Friday, May 12, 2017

DAMN!

  Every time I think I'm out they pull me back in. If you are sick of hearing that line so often I can't blame you, as it gets used a lot. But it is a good quote, I use it too from time to time, and this is one of those times.  

  Politics, god how I hate the filth that has become politics! I have tried so hard to stay away from it, but like it or not, here I am again. So let's talk about the press. But only as a fictional account, as the story line was to be me interviewing members of the press. Me the interviewer, and them the interviewee. The two I have chosen for my little fantasy interview, was little CuckieTodd and Chris Matthews. I would love a one on one with the chief honcho over at NBC news, but he'd never have the nerve to face me. So, I'm a working type guy, the hell with the boss, and we'll use the lowly reporter. Nose to the grindstone feretting out the real story type of guys! Just kidding, C'mon, smile, this is Chuck and Chris. They aren't real news men, they are the puppets on the strings that other people pull. Now Chuckie I kinda like because he looks like one of my son's buddies, but Chris? There was a time when you were good, but now? But lets not feel too sorry for the lad, because when I think of these two clowns I see one as my son's buddies whose a nut, and as for Chris, this ones for you homo phobial PC'ers. Early into the first term, someone put up a placard on the internet with Chis and some other guy dressed as girl cheerleaders. I can't help it. Every time I see him on TV, thats the picture I see in my mind. And you know what I found out? Its very hard to take seriously a man dressed in a tu-tu.

Tuesday, May 9, 2017

I was a teenage liar,

  Back in the days when I was a liar, I was one of the best. To be a great liar, you must remember the chronology of each thread you spun in your web of lies. As time goes by and the circumstances change after the initial lie was told, it requires that you lie all the more to keep the first one covered. Like a spider, the liar must spin more and more lies, creating layer upon layer the longer the truth is to remain hidden. 

  But the truth will always out at some point, and when liars are exposed, their reactions are predictable and almost always the same. Usually, the first reaction is to blame someone else, it is never the liar's fault. Rather than finally come clean and admit their guilt, the next step is the excuses which are many. But when all else fails, and the excuses don't change things in their favor, the liar will look to the last resort, I call it the "poor me" syndrome, where the liar now caught and exposed will look for sympathy.

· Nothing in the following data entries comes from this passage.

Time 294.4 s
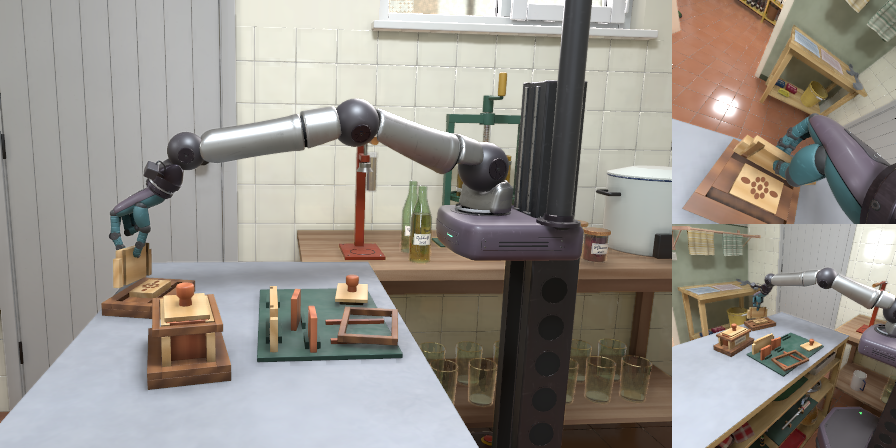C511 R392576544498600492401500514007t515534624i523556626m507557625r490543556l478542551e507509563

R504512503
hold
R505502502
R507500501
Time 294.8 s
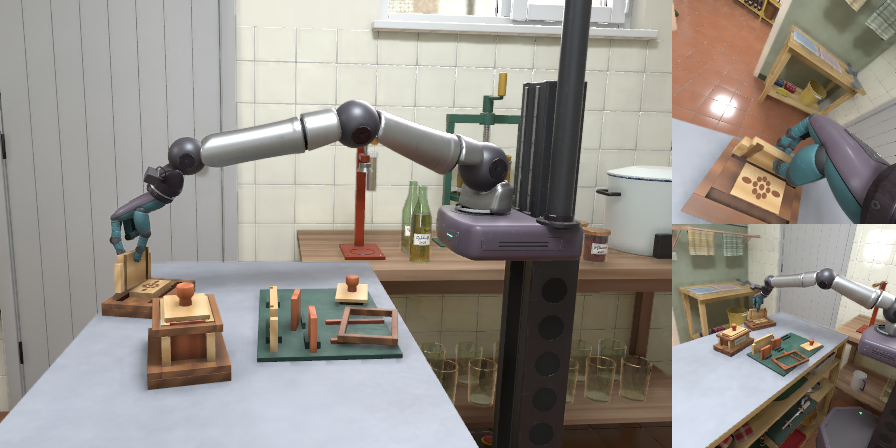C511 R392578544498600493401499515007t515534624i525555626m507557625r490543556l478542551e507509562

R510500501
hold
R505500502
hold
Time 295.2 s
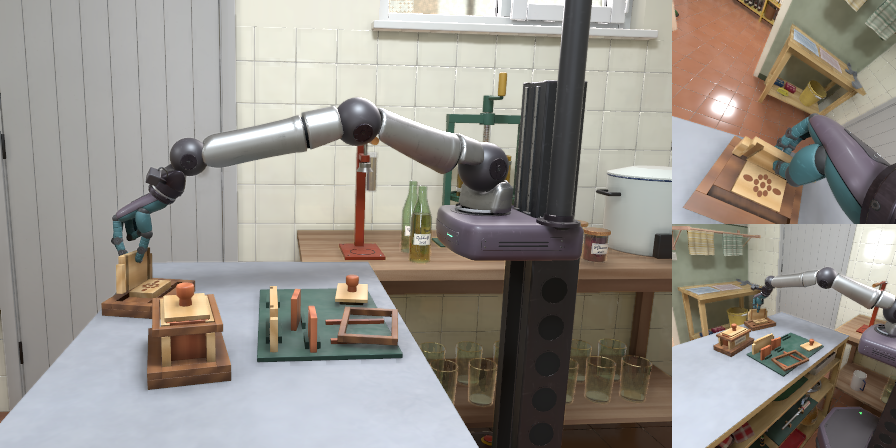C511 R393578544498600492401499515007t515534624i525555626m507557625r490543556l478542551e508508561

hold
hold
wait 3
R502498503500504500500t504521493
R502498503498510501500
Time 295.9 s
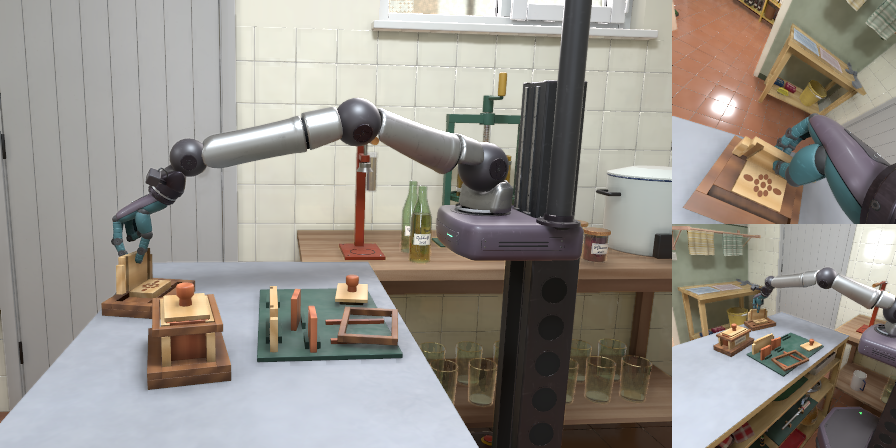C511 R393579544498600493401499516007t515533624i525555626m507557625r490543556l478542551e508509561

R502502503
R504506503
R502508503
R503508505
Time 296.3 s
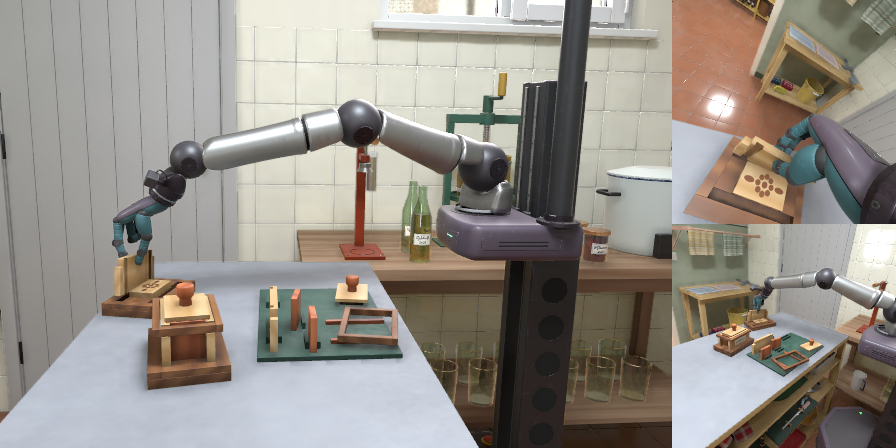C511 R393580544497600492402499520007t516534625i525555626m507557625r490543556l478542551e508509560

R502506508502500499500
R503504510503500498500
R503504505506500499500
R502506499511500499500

The honor that truth brings is foreign to their DNA. 

  Liars are by nature egotistical and self centered, selfish in a word. I know, because when I was a liar, I was a great liar, my ego convincing me that I was smarter than everyone else. The plain truth about lying is that with all the scheming and speech filtration necessary to be good at it, it is exhausting and a drain on your brain, sapping you of most of your mental power. 

  Now that I am a truth teller, I can tell you from personal experience, that it is hard to be a good liar but easy to tell the truth. No scheming and planning is necessary, you just say what's on your mind. It isn't as difficult as you might think once you get the hang of it. Afterall, it is natural to lie, as like a child's first reaction when asked, Who broke the lamp? But believe me, just by being able to speak the truth openly is freeing. It brings peace where lying brings stress. Try the truth, I promise you it will set you free! 

Friday, May 5, 2017

The Bubble People?

  We'll start at the end, as I wasn't sure if this would be the story I'd tell. But as it turns out, as I was thinking of finally writing something and it, this might as well be this one. So, the Bubble People will do. You see, I have been putting off writing lately for reasons I don't understand. Also I have my easel set up with the last painting I was working on, but I haven't touched that either? Why is the reason for the question mark. 

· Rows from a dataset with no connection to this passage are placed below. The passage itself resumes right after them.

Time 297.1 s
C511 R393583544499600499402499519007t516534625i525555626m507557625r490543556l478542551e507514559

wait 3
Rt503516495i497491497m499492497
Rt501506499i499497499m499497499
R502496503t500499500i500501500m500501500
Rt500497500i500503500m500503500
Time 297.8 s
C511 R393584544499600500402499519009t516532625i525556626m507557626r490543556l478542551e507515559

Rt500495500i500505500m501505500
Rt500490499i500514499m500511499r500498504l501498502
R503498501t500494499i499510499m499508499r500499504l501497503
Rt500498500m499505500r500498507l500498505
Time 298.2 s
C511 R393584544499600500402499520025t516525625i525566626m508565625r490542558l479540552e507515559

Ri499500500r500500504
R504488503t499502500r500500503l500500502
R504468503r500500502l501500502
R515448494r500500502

  Apparently I'm in a state of flux of some sort, not knowing whether to go this way or that, having no point of focus, with no real clear direction. Thats the way its been lately, just taking it as it comes, one day at a time. Just ramblingI guess? I keep waiting for something to happen, though I have no idea what, or even if whatever it is, whether it will happen at all. I keep moving forward though, one day at a time, and in some cases, one moment at a time. Accordingly, with no point of focus and no clear objective I move not in a straight line, but meander from one side of the road to the other, just taking it as it comes. Toil and trouble with more questions than answers, trapped as it were, by the limits of my own understanding. Also, there is this gnawing feeling that there is something I'm supposed to do, but who knows, perhaps this is all there is to be, and maybe I'm already doing it? So for now, and at this point in time, this is what is going on in my bubble. How are you this day, and whats going on in your bubble? Beyond your family and friends, when you come right down to it, each of us each of us is alone, each within our own bubble, alone.